Location matters: you are to be buried in this location: in
Christ. There wasn’t a square inch of the earth where they could
have scattered Wycliffe’s ashes and not have had him in the same
location: in Christ. Are you buried in Christ, are you buried in
the City of God, or are you merely buried in the City of Man?
More than once, Jacob repeats that he wants to be buried “with
my fathers.” The location of your burial is about community. You
lived your life in a community, with other people, and so now in
death, you are also in a community – bury me with my fathers.
Yes, you are immediately in heaven with the Lord – that is the
true location of your spirit after death. But even your body has
a future, and so Jacob gives instructions to his children.
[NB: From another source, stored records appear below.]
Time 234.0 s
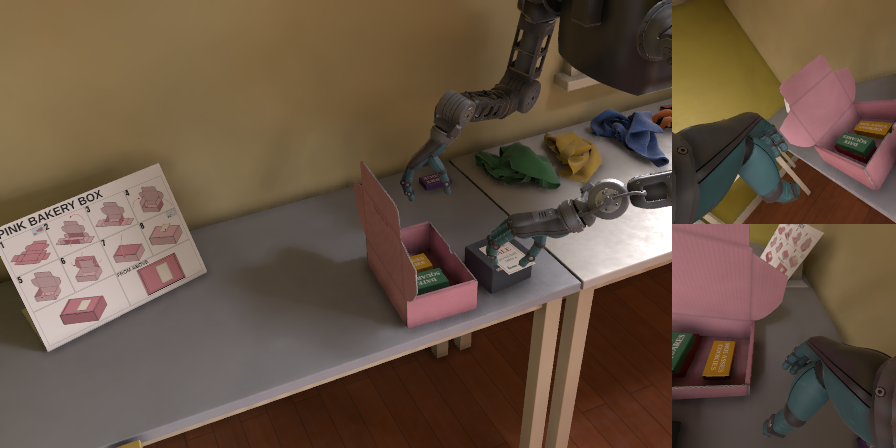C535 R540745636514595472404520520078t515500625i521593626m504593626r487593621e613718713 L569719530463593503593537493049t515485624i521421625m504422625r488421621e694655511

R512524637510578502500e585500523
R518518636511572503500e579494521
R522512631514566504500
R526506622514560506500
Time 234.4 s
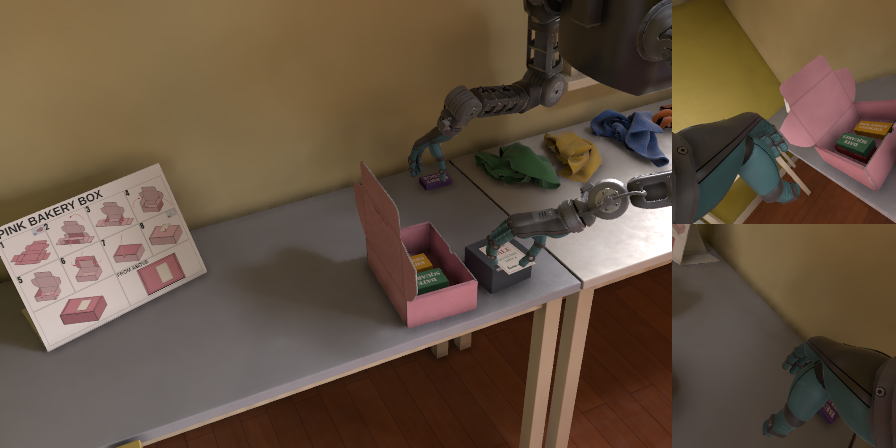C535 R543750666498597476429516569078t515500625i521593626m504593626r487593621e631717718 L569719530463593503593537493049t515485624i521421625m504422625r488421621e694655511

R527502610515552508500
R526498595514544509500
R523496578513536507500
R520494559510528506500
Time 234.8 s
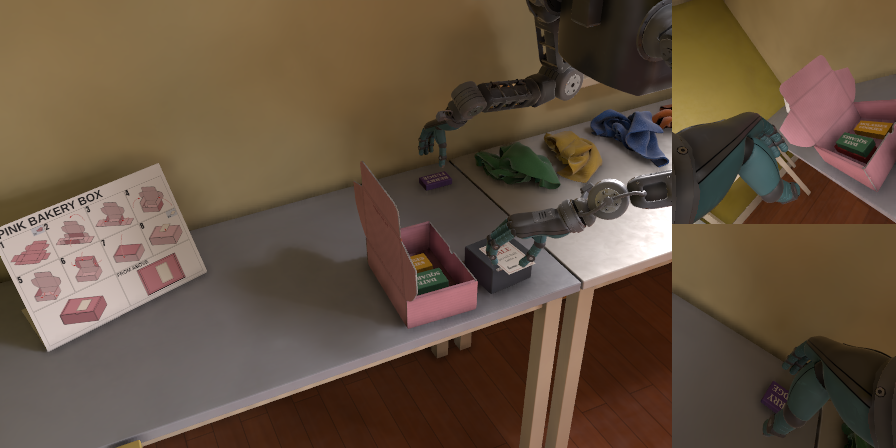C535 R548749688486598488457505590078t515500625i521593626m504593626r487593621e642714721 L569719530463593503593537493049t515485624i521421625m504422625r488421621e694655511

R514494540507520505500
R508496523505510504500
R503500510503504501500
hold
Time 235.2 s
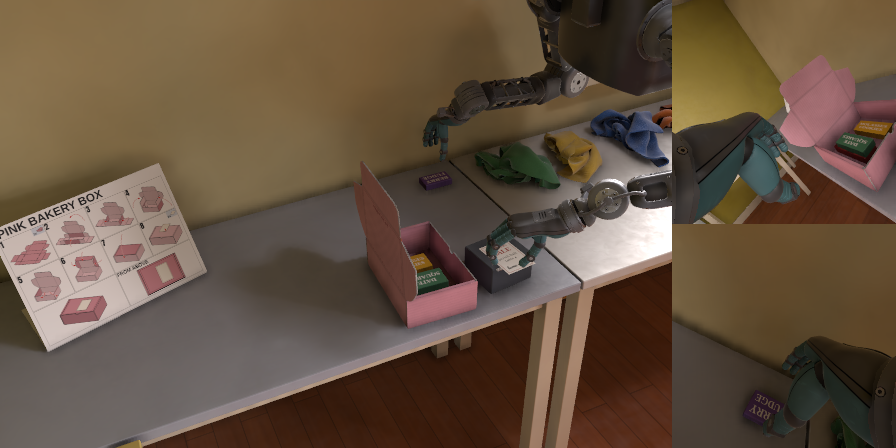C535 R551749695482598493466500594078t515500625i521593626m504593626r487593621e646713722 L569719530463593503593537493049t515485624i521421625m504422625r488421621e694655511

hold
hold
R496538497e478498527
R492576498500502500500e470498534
II. Since We Do Not Belong in Egypt,
Since We Do Not Belong to the City of Man, Why Do We Bury Dead
Bodies at All?
Why not take
a much more casual view of the human corpse? Why not have your
body cremated and then have some company turn your ashes into a
piece of art? You can do that, you know! You can end up on your
grandchildren’s mantle, not in an urn, but as a very nice
crystal sculpture. I don’t know; it might even be cheaper than
buying a cemetery plot. Why do we bury the dead? Is it merely
tradition? In verse 5 we learn that Jacob actually was involved
in digging his part of the grave in the burial cave of his
fathers. What do you think he was thinking as he stood there,
shovel in hand, near the buried bodies of his ancestors? A
friend of mine was telling me this week of how he drove two full
days, non-stop, to make it to the bedside of his grandfather,
arriving there just hours before his grandfather died. He was
buried in a remote country town, where things aren’t quite as
commercialized as they are here, so that he actually was invited
to participate in the digging of his grandfather’s grave! Can
you imagine that? Our modern society has removed us from
anything that is unpleasant – we rarely witness the slaughtering
of the animals which we eat, and we rarely participate in the
details of a burial; our fragile hearts keep a safe distance
from anything having to do with death.
Why go to the trouble of digging a grave, six feet down? If this
world is not our home, if we are going to be given new,
glorified bodies, why put any care into this body when it dies?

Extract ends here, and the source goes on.